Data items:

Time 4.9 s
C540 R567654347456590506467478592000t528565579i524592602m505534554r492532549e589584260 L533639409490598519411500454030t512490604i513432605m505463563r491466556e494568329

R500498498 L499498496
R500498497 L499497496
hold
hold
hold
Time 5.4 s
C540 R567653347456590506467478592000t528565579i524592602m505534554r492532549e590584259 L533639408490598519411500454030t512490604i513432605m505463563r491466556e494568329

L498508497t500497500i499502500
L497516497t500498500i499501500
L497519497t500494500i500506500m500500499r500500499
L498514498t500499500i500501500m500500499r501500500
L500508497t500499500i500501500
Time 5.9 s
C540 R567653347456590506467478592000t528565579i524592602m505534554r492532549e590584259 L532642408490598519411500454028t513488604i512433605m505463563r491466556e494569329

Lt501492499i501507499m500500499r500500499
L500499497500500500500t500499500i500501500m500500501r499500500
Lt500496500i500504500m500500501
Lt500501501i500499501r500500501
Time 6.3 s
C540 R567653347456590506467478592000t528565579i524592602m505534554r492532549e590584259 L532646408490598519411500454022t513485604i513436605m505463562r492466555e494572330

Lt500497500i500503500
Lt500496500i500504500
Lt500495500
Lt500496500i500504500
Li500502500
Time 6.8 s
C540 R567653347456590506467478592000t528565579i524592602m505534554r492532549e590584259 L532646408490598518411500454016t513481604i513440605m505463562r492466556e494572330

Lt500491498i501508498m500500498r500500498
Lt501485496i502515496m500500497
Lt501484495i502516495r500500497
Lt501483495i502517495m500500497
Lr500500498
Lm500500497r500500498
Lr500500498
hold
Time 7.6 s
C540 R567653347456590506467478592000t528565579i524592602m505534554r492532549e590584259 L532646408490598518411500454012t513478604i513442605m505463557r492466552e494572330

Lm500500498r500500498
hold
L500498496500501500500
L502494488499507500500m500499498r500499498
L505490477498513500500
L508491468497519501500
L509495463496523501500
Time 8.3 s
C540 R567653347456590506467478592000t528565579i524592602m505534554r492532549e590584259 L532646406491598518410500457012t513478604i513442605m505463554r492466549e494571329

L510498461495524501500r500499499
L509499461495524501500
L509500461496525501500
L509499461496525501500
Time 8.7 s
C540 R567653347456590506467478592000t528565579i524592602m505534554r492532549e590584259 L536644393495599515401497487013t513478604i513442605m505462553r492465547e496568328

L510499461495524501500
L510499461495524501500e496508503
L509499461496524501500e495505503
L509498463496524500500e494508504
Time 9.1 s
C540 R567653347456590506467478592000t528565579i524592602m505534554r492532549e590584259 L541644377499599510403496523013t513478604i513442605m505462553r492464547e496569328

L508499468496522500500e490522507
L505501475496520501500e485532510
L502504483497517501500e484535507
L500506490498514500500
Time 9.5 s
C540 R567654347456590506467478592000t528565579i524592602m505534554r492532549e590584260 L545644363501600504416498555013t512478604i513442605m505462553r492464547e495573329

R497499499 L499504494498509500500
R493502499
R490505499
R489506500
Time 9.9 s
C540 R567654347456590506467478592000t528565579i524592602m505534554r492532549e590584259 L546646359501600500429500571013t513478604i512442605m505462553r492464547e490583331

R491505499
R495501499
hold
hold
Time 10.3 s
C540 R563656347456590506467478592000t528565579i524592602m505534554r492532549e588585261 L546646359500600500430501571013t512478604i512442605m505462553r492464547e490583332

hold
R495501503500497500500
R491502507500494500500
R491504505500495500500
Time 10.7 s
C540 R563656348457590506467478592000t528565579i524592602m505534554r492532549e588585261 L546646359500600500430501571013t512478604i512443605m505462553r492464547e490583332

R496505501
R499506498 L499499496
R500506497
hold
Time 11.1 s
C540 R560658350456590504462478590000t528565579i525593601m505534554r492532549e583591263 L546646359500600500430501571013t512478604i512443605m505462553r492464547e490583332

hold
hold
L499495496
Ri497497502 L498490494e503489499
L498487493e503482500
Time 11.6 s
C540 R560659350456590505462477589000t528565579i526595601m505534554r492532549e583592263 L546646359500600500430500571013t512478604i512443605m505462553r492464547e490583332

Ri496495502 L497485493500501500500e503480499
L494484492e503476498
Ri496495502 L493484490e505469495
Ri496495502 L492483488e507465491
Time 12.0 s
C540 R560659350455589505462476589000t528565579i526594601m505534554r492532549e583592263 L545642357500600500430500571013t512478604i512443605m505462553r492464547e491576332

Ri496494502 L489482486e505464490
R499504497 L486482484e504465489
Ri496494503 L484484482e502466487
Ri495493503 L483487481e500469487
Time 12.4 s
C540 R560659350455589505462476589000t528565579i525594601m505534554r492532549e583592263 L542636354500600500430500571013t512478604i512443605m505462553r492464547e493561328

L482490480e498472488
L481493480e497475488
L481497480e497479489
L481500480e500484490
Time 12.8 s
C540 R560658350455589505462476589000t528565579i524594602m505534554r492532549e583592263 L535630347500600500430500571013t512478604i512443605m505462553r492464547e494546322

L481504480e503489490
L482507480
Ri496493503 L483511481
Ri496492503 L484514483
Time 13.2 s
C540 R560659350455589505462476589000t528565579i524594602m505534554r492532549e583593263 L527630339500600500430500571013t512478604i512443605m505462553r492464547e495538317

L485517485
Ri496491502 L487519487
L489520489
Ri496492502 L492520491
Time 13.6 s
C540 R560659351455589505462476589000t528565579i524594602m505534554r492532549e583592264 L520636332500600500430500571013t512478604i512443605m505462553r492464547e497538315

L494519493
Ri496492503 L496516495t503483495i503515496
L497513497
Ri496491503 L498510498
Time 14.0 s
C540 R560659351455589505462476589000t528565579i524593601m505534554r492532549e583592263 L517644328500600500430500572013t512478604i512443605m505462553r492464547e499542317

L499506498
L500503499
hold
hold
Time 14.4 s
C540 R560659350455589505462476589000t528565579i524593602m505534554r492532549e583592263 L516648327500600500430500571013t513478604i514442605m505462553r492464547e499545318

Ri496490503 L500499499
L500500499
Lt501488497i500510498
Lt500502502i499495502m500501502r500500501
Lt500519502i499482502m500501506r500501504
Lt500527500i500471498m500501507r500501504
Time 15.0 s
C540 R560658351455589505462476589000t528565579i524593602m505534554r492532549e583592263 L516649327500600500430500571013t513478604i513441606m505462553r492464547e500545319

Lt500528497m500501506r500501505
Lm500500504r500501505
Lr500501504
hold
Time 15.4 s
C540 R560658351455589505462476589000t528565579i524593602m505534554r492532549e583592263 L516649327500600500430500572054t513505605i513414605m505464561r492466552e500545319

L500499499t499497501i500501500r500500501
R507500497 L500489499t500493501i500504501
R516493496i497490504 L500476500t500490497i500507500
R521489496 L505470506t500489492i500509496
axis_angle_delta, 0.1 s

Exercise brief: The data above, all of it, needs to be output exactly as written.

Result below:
Time 4.9 s
C540 R567654347456590506467478592000t528565579i524592602m505534554r492532549e589584260 L533639409490598519411500454030t512490604i513432605m505463563r491466556e494568329

R500498498 L499498496
R500498497 L499497496
hold
hold
hold
Time 5.4 s
C540 R567653347456590506467478592000t528565579i524592602m505534554r492532549e590584259 L533639408490598519411500454030t512490604i513432605m505463563r491466556e494568329

L498508497t500497500i499502500
L497516497t500498500i499501500
L497519497t500494500i500506500m500500499r500500499
L498514498t500499500i500501500m500500499r501500500
L500508497t500499500i500501500
Time 5.9 s
C540 R567653347456590506467478592000t528565579i524592602m505534554r492532549e590584259 L532642408490598519411500454028t513488604i512433605m505463563r491466556e494569329

Lt501492499i501507499m500500499r500500499
L500499497500500500500t500499500i500501500m500500501r499500500
Lt500496500i500504500m500500501
Lt500501501i500499501r500500501
Time 6.3 s
C540 R567653347456590506467478592000t528565579i524592602m505534554r492532549e590584259 L532646408490598519411500454022t513485604i513436605m505463562r492466555e494572330

Lt500497500i500503500
Lt500496500i500504500
Lt500495500
Lt500496500i500504500
Li500502500
Time 6.8 s
C540 R567653347456590506467478592000t528565579i524592602m505534554r492532549e590584259 L532646408490598518411500454016t513481604i513440605m505463562r492466556e494572330

Lt500491498i501508498m500500498r500500498
Lt501485496i502515496m500500497
Lt501484495i502516495r500500497
Lt501483495i502517495m500500497
Lr500500498
Lm500500497r500500498
Lr500500498
hold
Time 7.6 s
C540 R567653347456590506467478592000t528565579i524592602m505534554r492532549e590584259 L532646408490598518411500454012t513478604i513442605m505463557r492466552e494572330

Lm500500498r500500498
hold
L500498496500501500500
L502494488499507500500m500499498r500499498
L505490477498513500500
L508491468497519501500
L509495463496523501500
Time 8.3 s
C540 R567653347456590506467478592000t528565579i524592602m505534554r492532549e590584259 L532646406491598518410500457012t513478604i513442605m505463554r492466549e494571329

L510498461495524501500r500499499
L509499461495524501500
L509500461496525501500
L509499461496525501500
Time 8.7 s
C540 R567653347456590506467478592000t528565579i524592602m505534554r492532549e590584259 L536644393495599515401497487013t513478604i513442605m505462553r492465547e496568328

L510499461495524501500
L510499461495524501500e496508503
L509499461496524501500e495505503
L509498463496524500500e494508504
Time 9.1 s
C540 R567653347456590506467478592000t528565579i524592602m505534554r492532549e590584259 L541644377499599510403496523013t513478604i513442605m505462553r492464547e496569328

L508499468496522500500e490522507
L505501475496520501500e485532510
L502504483497517501500e484535507
L500506490498514500500
Time 9.5 s
C540 R567654347456590506467478592000t528565579i524592602m505534554r492532549e590584260 L545644363501600504416498555013t512478604i513442605m505462553r492464547e495573329

R497499499 L499504494498509500500
R493502499
R490505499
R489506500
Time 9.9 s
C540 R567654347456590506467478592000t528565579i524592602m505534554r492532549e590584259 L546646359501600500429500571013t513478604i512442605m505462553r492464547e490583331

R491505499
R495501499
hold
hold
Time 10.3 s
C540 R563656347456590506467478592000t528565579i524592602m505534554r492532549e588585261 L546646359500600500430501571013t512478604i512442605m505462553r492464547e490583332

hold
R495501503500497500500
R491502507500494500500
R491504505500495500500
Time 10.7 s
C540 R563656348457590506467478592000t528565579i524592602m505534554r492532549e588585261 L546646359500600500430501571013t512478604i512443605m505462553r492464547e490583332

R496505501
R499506498 L499499496
R500506497
hold
Time 11.1 s
C540 R560658350456590504462478590000t528565579i525593601m505534554r492532549e583591263 L546646359500600500430501571013t512478604i512443605m505462553r492464547e490583332

hold
hold
L499495496
Ri497497502 L498490494e503489499
L498487493e503482500
Time 11.6 s
C540 R560659350456590505462477589000t528565579i526595601m505534554r492532549e583592263 L546646359500600500430500571013t512478604i512443605m505462553r492464547e490583332

Ri496495502 L497485493500501500500e503480499
L494484492e503476498
Ri496495502 L493484490e505469495
Ri496495502 L492483488e507465491
Time 12.0 s
C540 R560659350455589505462476589000t528565579i526594601m505534554r492532549e583592263 L545642357500600500430500571013t512478604i512443605m505462553r492464547e491576332

Ri496494502 L489482486e505464490
R499504497 L486482484e504465489
Ri496494503 L484484482e502466487
Ri495493503 L483487481e500469487
Time 12.4 s
C540 R560659350455589505462476589000t528565579i525594601m505534554r492532549e583592263 L542636354500600500430500571013t512478604i512443605m505462553r492464547e493561328

L482490480e498472488
L481493480e497475488
L481497480e497479489
L481500480e500484490
Time 12.8 s
C540 R560658350455589505462476589000t528565579i524594602m505534554r492532549e583592263 L535630347500600500430500571013t512478604i512443605m505462553r492464547e494546322

L481504480e503489490
L482507480
Ri496493503 L483511481
Ri496492503 L484514483
Time 13.2 s
C540 R560659350455589505462476589000t528565579i524594602m505534554r492532549e583593263 L527630339500600500430500571013t512478604i512443605m505462553r492464547e495538317

L485517485
Ri496491502 L487519487
L489520489
Ri496492502 L492520491
Time 13.6 s
C540 R560659351455589505462476589000t528565579i524594602m505534554r492532549e583592264 L520636332500600500430500571013t512478604i512443605m505462553r492464547e497538315

L494519493
Ri496492503 L496516495t503483495i503515496
L497513497
Ri496491503 L498510498
Time 14.0 s
C540 R560659351455589505462476589000t528565579i524593601m505534554r492532549e583592263 L517644328500600500430500572013t512478604i512443605m505462553r492464547e499542317

L499506498
L500503499
hold
hold
Time 14.4 s
C540 R560659350455589505462476589000t528565579i524593602m505534554r492532549e583592263 L516648327500600500430500571013t513478604i514442605m505462553r492464547e499545318

Ri496490503 L500499499
L500500499
Lt501488497i500510498
Lt500502502i499495502m500501502r500500501
Lt500519502i499482502m500501506r500501504
Lt500527500i500471498m500501507r500501504
Time 15.0 s
C540 R560658351455589505462476589000t528565579i524593602m505534554r492532549e583592263 L516649327500600500430500571013t513478604i513441606m505462553r492464547e500545319

Lt500528497m500501506r500501505
Lm500500504r500501505
Lr500501504
hold
Time 15.4 s
C540 R560658351455589505462476589000t528565579i524593602m505534554r492532549e583592263 L516649327500600500430500572054t513505605i513414605m505464561r492466552e500545319

L500499499t499497501i500501500r500500501
R507500497 L500489499t500493501i500504501
R516493496i497490504 L500476500t500490497i500507500
R521489496 L505470506t500489492i500509496
axis_angle_delta, 0.1 s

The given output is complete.